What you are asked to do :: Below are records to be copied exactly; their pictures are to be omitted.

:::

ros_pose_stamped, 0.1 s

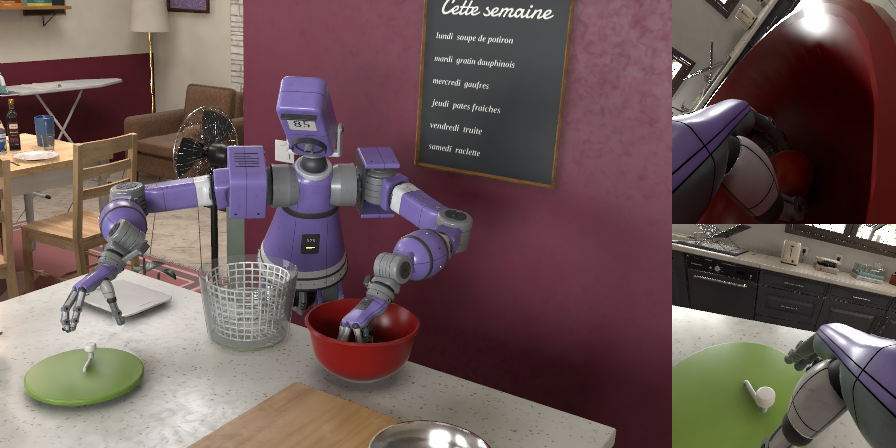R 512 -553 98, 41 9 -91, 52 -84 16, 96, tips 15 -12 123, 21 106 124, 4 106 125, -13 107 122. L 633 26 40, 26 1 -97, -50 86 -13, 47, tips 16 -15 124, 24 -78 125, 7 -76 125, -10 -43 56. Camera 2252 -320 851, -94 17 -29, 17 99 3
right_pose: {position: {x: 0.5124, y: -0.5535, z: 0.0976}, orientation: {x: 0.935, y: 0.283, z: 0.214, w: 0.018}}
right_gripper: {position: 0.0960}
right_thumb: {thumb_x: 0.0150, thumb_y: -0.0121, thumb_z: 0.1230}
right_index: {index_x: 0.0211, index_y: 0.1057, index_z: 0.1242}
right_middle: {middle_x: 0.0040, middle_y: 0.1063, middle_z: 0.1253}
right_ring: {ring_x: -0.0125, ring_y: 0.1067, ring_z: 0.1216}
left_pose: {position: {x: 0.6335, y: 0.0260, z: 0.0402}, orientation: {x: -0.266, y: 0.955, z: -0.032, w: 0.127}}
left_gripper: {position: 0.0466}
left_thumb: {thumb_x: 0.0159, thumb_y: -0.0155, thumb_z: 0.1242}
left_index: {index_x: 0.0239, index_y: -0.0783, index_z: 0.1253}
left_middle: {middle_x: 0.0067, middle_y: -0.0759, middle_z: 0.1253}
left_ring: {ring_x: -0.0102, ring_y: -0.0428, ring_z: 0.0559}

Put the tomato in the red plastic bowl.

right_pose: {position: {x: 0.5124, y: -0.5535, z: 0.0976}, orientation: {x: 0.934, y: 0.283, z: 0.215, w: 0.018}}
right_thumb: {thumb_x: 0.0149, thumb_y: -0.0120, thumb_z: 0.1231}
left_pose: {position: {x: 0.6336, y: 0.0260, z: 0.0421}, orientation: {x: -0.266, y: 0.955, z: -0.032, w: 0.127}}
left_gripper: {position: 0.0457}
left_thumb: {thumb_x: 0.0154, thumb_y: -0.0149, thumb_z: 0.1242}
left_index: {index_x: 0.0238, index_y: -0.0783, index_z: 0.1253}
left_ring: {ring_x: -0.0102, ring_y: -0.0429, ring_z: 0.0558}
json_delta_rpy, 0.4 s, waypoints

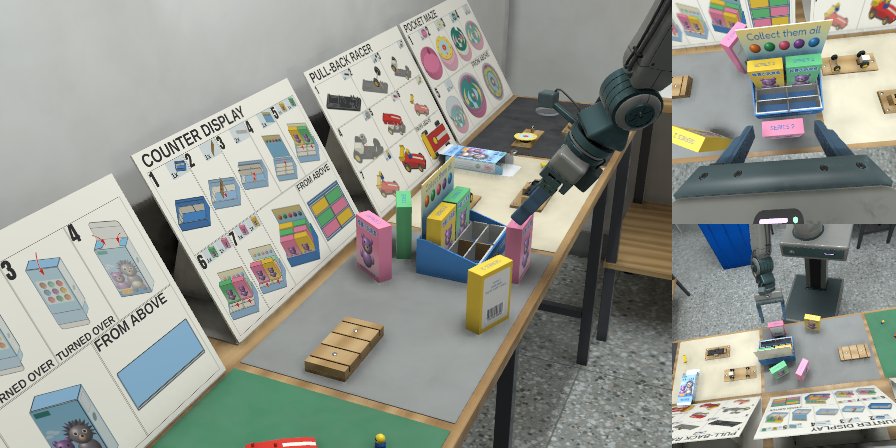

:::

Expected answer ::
ros_pose_stamped, 0.1 s

R 512 -553 98, 41 9 -91, 52 -84 16, 96, tips 15 -12 123, 21 106 124, 4 106 125, -13 107 122. L 633 26 40, 26 1 -97, -50 86 -13, 47, tips 16 -15 124, 24 -78 125, 7 -76 125, -10 -43 56. Camera 2252 -320 851, -94 17 -29, 17 99 3
right_pose: {position: {x: 0.5124, y: -0.5535, z: 0.0976}, orientation: {x: 0.935, y: 0.283, z: 0.214, w: 0.018}}
right_gripper: {position: 0.0960}
right_thumb: {thumb_x: 0.0150, thumb_y: -0.0121, thumb_z: 0.1230}
right_index: {index_x: 0.0211, index_y: 0.1057, index_z: 0.1242}
right_middle: {middle_x: 0.0040, middle_y: 0.1063, middle_z: 0.1253}
right_ring: {ring_x: -0.0125, ring_y: 0.1067, ring_z: 0.1216}
left_pose: {position: {x: 0.6335, y: 0.0260, z: 0.0402}, orientation: {x: -0.266, y: 0.955, z: -0.032, w: 0.127}}
left_gripper: {position: 0.0466}
left_thumb: {thumb_x: 0.0159, thumb_y: -0.0155, thumb_z: 0.1242}
left_index: {index_x: 0.0239, index_y: -0.0783, index_z: 0.1253}
left_middle: {middle_x: 0.0067, middle_y: -0.0759, middle_z: 0.1253}
left_ring: {ring_x: -0.0102, ring_y: -0.0428, ring_z: 0.0559}

Put the tomato in the red plastic bowl.

right_pose: {position: {x: 0.5124, y: -0.5535, z: 0.0976}, orientation: {x: 0.934, y: 0.283, z: 0.215, w: 0.018}}
right_thumb: {thumb_x: 0.0149, thumb_y: -0.0120, thumb_z: 0.1231}
left_pose: {position: {x: 0.6336, y: 0.0260, z: 0.0421}, orientation: {x: -0.266, y: 0.955, z: -0.032, w: 0.127}}
left_gripper: {position: 0.0457}
left_thumb: {thumb_x: 0.0154, thumb_y: -0.0149, thumb_z: 0.1242}
left_index: {index_x: 0.0238, index_y: -0.0783, index_z: 0.1253}
left_ring: {ring_x: -0.0102, ring_y: -0.0429, ring_z: 0.0558}
json_delta_rpy, 0.4 s, waypoints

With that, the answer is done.